A new type of credit card fraud is emerging, dubbed “synthetic identity theft.” In instances of synthetic identity theft, cybercriminals create new identities to credit card accounts instead of stealing existing Social Security numbers.
According to a report in Bloomberg, this type of credit fraud scam is increasing and could only get worse thanks to the data breach at credit scoring company Equifax. In the hack announced last Thursday (Sept. 7), the company said names, Social Security numbers and other information on 143 million consumers in the U.S. were potentially breached. This information could give identity thieves the means to meld the stolen data with new identities, possibly resulting in the opening of fake credit lines associated with fake identities.

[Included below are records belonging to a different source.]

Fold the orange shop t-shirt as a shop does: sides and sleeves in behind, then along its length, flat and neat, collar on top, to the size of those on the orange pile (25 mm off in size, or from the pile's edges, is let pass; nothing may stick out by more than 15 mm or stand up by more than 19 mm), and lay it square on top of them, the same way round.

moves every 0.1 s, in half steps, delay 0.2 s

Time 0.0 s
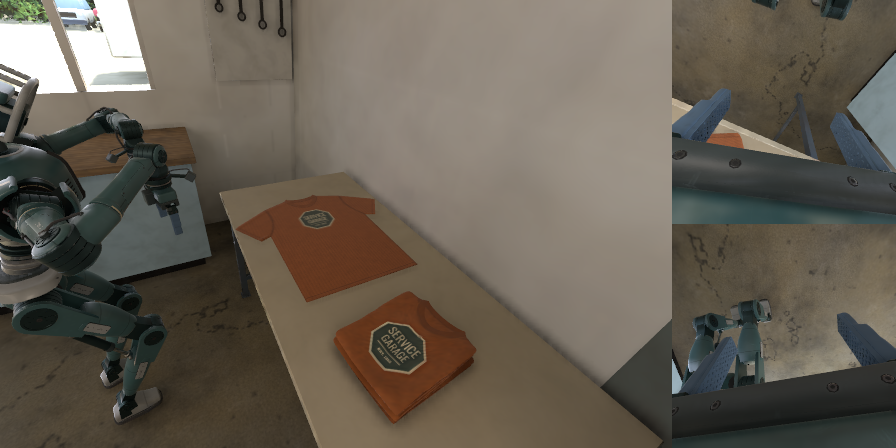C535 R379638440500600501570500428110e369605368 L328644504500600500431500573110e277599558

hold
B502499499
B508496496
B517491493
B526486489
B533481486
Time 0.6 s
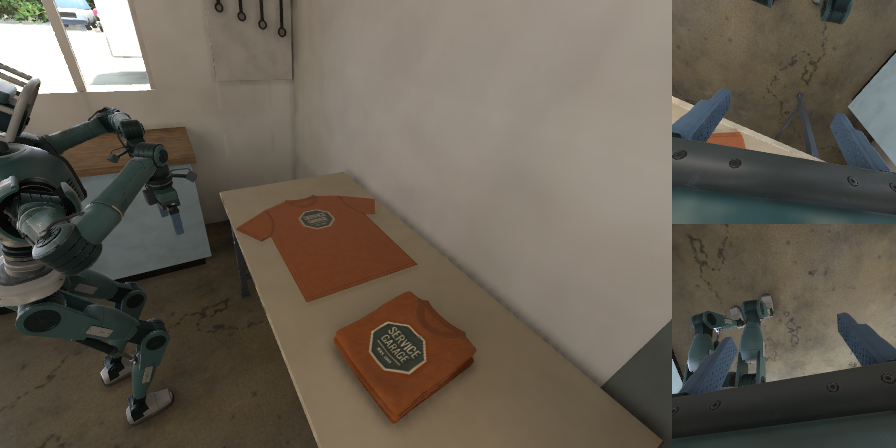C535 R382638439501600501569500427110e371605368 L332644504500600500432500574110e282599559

The cybercrime technique, which wasn’t on the minds of law enforcement just five years ago, now accounts for as high as 20 percent of all credit card loans that go unpaid, reported Bloomberg, citing data from Auriemma Consulting Group. What’s more, synthetic identity theft may have cost banks $6 billion or more in 2016 alone. The crimes with fake identities are increasing at the same time credit card companies have gotten retailers of all stripes to roll out EMV-enabled payment systems. EMV chip cards are supposed to be harder to hack.

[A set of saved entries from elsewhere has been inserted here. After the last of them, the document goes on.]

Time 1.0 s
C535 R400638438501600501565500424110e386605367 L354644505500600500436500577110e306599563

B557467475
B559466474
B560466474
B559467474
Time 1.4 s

In the past, Bloomberg noted, synthetic identity theft took a lot of time to pull off — a main reason why there wasn’t a massive amount of this type of cybercrime. In its basic form, hackers steal a Social Security number or try to guess a number that isn't being used, then combine that number with a fake identity. They rely on real addresses to create the identities, then begin opening credit cards.

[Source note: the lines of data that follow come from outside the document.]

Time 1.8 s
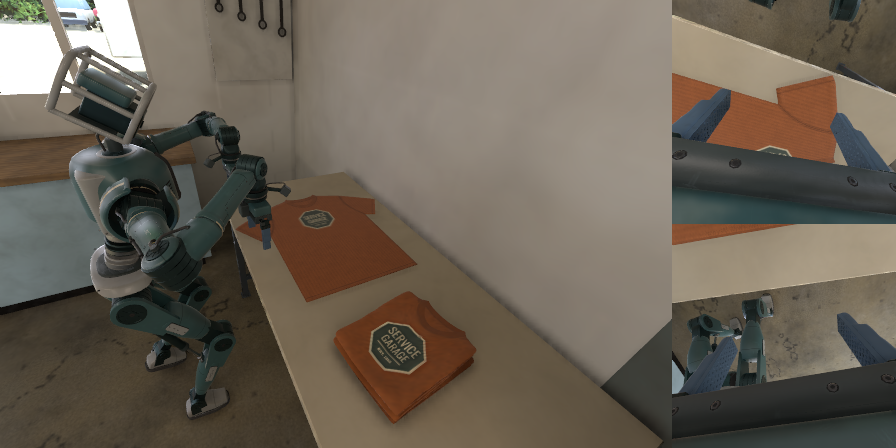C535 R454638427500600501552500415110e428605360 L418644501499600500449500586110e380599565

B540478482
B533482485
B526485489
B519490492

Banks often reject the first request because there is no credit card history, but bank inquiries with the credit scoring companies create a history. That, in turn, enables cyberattackers to get a credit card the next time around, reported Bloomberg.
“In the last two months, I’ve talked to three large credit card issuers, two large telecommunication firms, a large retailer, a large auto lender and a large fraud consulting company — and every one has had huge synthetic fraud concerns,” says Paul Bjerke, vice president for fraud and identity at LexisNexis Risk Solutions Inc., told Bloomberg.